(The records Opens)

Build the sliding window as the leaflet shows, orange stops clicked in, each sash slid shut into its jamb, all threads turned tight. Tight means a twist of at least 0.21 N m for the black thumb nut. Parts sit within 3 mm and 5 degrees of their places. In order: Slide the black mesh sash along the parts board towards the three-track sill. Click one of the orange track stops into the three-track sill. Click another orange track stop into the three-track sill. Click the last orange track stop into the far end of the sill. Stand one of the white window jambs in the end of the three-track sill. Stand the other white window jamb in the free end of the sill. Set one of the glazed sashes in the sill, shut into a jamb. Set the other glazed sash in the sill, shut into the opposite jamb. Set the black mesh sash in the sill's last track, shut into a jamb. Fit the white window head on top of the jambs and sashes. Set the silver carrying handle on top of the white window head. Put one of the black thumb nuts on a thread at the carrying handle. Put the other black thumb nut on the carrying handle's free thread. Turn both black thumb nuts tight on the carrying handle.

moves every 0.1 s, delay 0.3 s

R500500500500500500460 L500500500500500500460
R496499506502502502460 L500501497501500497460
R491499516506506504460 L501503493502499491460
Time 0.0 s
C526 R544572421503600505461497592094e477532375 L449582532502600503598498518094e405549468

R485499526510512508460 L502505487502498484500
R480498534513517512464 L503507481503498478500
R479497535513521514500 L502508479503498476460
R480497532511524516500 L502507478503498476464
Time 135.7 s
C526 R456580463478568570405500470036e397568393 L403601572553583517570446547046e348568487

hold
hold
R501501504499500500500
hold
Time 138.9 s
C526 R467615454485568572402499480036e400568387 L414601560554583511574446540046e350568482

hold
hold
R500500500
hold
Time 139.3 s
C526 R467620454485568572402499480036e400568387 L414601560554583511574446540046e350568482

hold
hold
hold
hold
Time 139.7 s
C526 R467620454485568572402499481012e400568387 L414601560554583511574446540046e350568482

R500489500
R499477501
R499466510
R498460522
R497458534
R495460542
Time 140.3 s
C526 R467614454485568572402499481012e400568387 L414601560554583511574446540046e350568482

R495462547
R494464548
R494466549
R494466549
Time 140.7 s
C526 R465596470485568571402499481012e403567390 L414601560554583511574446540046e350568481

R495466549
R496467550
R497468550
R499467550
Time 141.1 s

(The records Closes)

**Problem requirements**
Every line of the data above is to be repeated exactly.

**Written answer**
Build the sliding window as the leaflet shows, orange stops clicked in, each sash slid shut into its jamb, all threads turned tight. Tight means a twist of at least 0.21 N m for the black thumb nut. Parts sit within 3 mm and 5 degrees of their places. In order: Slide the black mesh sash along the parts board towards the three-track sill. Click one of the orange track stops into the three-track sill. Click another orange track stop into the three-track sill. Click the last orange track stop into the far end of the sill. Stand one of the white window jambs in the end of the three-track sill. Stand the other white window jamb in the free end of the sill. Set one of the glazed sashes in the sill, shut into a jamb. Set the other glazed sash in the sill, shut into the opposite jamb. Set the black mesh sash in the sill's last track, shut into a jamb. Fit the white window head on top of the jambs and sashes. Set the silver carrying handle on top of the white window head. Put one of the black thumb nuts on a thread at the carrying handle. Put the other black thumb nut on the carrying handle's free thread. Turn both black thumb nuts tight on the carrying handle.

moves every 0.1 s, delay 0.3 s

R500500500500500500460 L500500500500500500460
R496499506502502502460 L500501497501500497460
R491499516506506504460 L501503493502499491460
Time 0.0 s
C526 R544572421503600505461497592094e477532375 L449582532502600503598498518094e405549468

R485499526510512508460 L502505487502498484500
R480498534513517512464 L503507481503498478500
R479497535513521514500 L502508479503498476460
R480497532511524516500 L502507478503498476464
Time 135.7 s
C526 R456580463478568570405500470036e397568393 L403601572553583517570446547046e348568487

hold
hold
R501501504499500500500
hold
Time 138.9 s
C526 R467615454485568572402499480036e400568387 L414601560554583511574446540046e350568482

hold
hold
R500500500
hold
Time 139.3 s
C526 R467620454485568572402499480036e400568387 L414601560554583511574446540046e350568482

hold
hold
hold
hold
Time 139.7 s
C526 R467620454485568572402499481012e400568387 L414601560554583511574446540046e350568482

R500489500
R499477501
R499466510
R498460522
R497458534
R495460542
Time 140.3 s
C526 R467614454485568572402499481012e400568387 L414601560554583511574446540046e350568482

R495462547
R494464548
R494466549
R494466549
Time 140.7 s
C526 R465596470485568571402499481012e403567390 L414601560554583511574446540046e350568481

R495466549
R496467550
R497468550
R499467550
Time 141.1 s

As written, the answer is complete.